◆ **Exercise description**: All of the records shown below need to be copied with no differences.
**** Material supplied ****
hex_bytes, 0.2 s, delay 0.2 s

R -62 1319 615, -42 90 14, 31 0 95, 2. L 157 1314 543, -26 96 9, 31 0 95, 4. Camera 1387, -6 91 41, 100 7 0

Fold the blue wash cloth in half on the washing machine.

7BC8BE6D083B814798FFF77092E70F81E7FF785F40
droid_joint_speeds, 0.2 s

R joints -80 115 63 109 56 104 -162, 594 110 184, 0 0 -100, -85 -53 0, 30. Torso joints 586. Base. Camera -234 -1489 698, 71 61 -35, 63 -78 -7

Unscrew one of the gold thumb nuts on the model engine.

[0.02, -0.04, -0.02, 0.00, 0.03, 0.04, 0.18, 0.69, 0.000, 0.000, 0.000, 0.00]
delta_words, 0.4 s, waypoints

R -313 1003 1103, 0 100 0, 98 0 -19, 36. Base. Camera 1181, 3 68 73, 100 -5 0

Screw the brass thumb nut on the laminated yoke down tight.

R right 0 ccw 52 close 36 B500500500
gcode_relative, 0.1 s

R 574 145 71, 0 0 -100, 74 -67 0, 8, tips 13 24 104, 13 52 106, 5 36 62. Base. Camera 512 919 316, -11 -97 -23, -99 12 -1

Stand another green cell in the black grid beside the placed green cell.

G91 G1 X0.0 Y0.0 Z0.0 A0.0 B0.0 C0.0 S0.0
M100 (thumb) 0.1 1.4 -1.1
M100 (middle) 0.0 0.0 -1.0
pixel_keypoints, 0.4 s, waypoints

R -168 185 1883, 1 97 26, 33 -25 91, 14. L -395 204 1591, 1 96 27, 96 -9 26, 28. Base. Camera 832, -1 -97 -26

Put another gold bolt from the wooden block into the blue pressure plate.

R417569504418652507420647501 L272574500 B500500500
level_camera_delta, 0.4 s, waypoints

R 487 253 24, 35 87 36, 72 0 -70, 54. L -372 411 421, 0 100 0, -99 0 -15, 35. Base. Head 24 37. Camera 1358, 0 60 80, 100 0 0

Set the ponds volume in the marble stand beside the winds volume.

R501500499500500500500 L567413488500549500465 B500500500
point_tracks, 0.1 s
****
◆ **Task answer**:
hex_bytes, 0.2 s, delay 0.2 s

R -62 1319 615, -42 90 14, 31 0 95, 2. L 157 1314 543, -26 96 9, 31 0 95, 4. Camera 1387, -6 91 41, 100 7 0

Fold the blue wash cloth in half on the washing machine.

7BC8BE6D083B814798FFF77092E70F81E7FF785F40
droid_joint_speeds, 0.2 s

R joints -80 115 63 109 56 104 -162, 594 110 184, 0 0 -100, -85 -53 0, 30. Torso joints 586. Base. Camera -234 -1489 698, 71 61 -35, 63 -78 -7

Unscrew one of the gold thumb nuts on the model engine.

[0.02, -0.04, -0.02, 0.00, 0.03, 0.04, 0.18, 0.69, 0.000, 0.000, 0.000, 0.00]
delta_words, 0.4 s, waypoints

R -313 1003 1103, 0 100 0, 98 0 -19, 36. Base. Camera 1181, 3 68 73, 100 -5 0

Screw the brass thumb nut on the laminated yoke down tight.

R right 0 ccw 52 close 36 B500500500
gcode_relative, 0.1 s

R 574 145 71, 0 0 -100, 74 -67 0, 8, tips 13 24 104, 13 52 106, 5 36 62. Base. Camera 512 919 316, -11 -97 -23, -99 12 -1

Stand another green cell in the black grid beside the placed green cell.

G91 G1 X0.0 Y0.0 Z0.0 A0.0 B0.0 C0.0 S0.0
M100 (thumb) 0.1 1.4 -1.1
M100 (middle) 0.0 0.0 -1.0
pixel_keypoints, 0.4 s, waypoints

R -168 185 1883, 1 97 26, 33 -25 91, 14. L -395 204 1591, 1 96 27, 96 -9 26, 28. Base. Camera 832, -1 -97 -26

Put another gold bolt from the wooden block into the blue pressure plate.

R417569504418652507420647501 L272574500 B500500500
level_camera_delta, 0.4 s, waypoints

R 487 253 24, 35 87 36, 72 0 -70, 54. L -372 411 421, 0 100 0, -99 0 -15, 35. Base. Head 24 37. Camera 1358, 0 60 80, 100 0 0

Set the ponds volume in the marble stand beside the winds volume.

R501500499500500500500 L567413488500549500465 B500500500
point_tracks, 0.1 s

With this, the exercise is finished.